Platform Maintenance¶
Routine maintenance tasks for keeping a kMetal under cluster healthy.
Maintenance categories¶
- Preventive — health checks, certificate review, backup verification.
- Corrective — investigating failures, restoring components, applying patches.
- Adaptive — version upgrades and capacity changes.
Recommended cadence¶
| Task | Cadence |
|---|---|
| Pod / node health spot-check | Daily |
| Log review for the chart's namespaces | Daily |
| Certificate review (expiring within 30 days) | Weekly |
| Backup verification | Weekly |
| Capacity review | Monthly |
| Component upgrade window | Quarterly or per-release |
| Disaster-recovery drill | Quarterly |
Daily health checks¶
A short manual spot-check covers most of what daily automation would need to find:
# Pods not Running / Completed across the chart's namespaces
kubectl get pods -A | grep -v Running | grep -v Completed
# Certificates not ready
kubectl get certificates -A | grep -v True
# Pending LoadBalancer services
kubectl get svc -A | grep LoadBalancer | grep -i pending
# Recent warning events
kubectl get events -A --field-selector type=Warning --sort-by='.lastTimestamp' | tail -20
# Resource pressure
kubectl top nodes
kubectl top pods -A --sort-by=cpu | head -10
t.b.d. — A reusable CronJob-packaged health-check is t.b.d. in this section.
Certificate management¶
cert-manager renews kMetal's TLS certificates automatically before expiry.
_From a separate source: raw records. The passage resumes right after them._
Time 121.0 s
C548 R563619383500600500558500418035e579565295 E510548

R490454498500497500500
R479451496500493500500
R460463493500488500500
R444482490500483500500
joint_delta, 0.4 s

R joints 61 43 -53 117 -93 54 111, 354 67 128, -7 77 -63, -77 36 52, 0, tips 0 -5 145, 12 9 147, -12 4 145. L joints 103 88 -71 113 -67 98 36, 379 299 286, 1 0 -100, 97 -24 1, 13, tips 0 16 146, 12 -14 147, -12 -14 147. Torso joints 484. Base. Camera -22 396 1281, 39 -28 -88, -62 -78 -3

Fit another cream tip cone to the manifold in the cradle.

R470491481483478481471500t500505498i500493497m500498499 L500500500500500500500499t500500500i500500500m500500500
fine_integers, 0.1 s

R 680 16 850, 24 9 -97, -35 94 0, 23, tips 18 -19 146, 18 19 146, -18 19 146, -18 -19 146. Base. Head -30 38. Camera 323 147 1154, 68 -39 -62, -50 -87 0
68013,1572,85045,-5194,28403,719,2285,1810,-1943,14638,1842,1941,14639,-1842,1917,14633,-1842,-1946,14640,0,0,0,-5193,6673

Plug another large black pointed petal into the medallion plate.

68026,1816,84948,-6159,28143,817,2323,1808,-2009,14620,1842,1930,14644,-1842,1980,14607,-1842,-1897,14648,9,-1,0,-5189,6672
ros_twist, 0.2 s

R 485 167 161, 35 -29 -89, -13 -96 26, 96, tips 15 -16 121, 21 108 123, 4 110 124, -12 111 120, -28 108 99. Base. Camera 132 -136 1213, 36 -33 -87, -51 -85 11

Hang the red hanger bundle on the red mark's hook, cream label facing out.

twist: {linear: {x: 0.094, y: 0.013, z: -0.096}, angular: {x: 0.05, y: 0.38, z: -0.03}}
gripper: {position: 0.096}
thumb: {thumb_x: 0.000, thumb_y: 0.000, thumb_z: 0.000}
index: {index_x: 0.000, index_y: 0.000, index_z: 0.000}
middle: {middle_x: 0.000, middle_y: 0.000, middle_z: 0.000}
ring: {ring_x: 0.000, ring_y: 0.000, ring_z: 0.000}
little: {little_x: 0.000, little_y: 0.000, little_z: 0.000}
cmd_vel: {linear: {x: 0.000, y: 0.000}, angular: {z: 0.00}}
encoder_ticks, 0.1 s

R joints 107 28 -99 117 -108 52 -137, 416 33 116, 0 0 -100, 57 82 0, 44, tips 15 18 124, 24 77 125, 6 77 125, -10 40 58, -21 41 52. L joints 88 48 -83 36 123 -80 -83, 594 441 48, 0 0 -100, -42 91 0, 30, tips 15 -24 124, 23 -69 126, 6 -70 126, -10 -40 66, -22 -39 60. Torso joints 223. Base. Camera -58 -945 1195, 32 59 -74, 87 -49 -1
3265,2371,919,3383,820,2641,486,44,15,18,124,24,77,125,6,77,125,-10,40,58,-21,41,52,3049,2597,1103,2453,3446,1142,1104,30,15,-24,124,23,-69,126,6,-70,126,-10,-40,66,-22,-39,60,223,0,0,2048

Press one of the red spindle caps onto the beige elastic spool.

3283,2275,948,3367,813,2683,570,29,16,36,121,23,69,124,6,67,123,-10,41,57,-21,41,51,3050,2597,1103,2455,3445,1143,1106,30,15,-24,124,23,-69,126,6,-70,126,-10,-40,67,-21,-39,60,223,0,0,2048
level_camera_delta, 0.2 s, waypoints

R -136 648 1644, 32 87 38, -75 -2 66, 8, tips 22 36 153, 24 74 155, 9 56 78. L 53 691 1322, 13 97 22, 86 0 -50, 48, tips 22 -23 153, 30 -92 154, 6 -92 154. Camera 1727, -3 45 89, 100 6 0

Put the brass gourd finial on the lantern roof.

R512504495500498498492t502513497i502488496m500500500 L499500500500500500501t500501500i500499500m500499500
To review the current state:
# All certificates with readiness status
kubectl get certificates -A
# Certificates not currently Ready
kubectl get certificates -A | grep -v True
To force an early renewal of a specific certificate, see the upstream cmctl renew tool.
Backup verification¶
Whatever backup tooling you've adopted (operator's choice — kMetal doesn't ship a specific backup product), the verification pattern is the same: list recent backups, confirm freshness, sample-restore on a non-production target periodically.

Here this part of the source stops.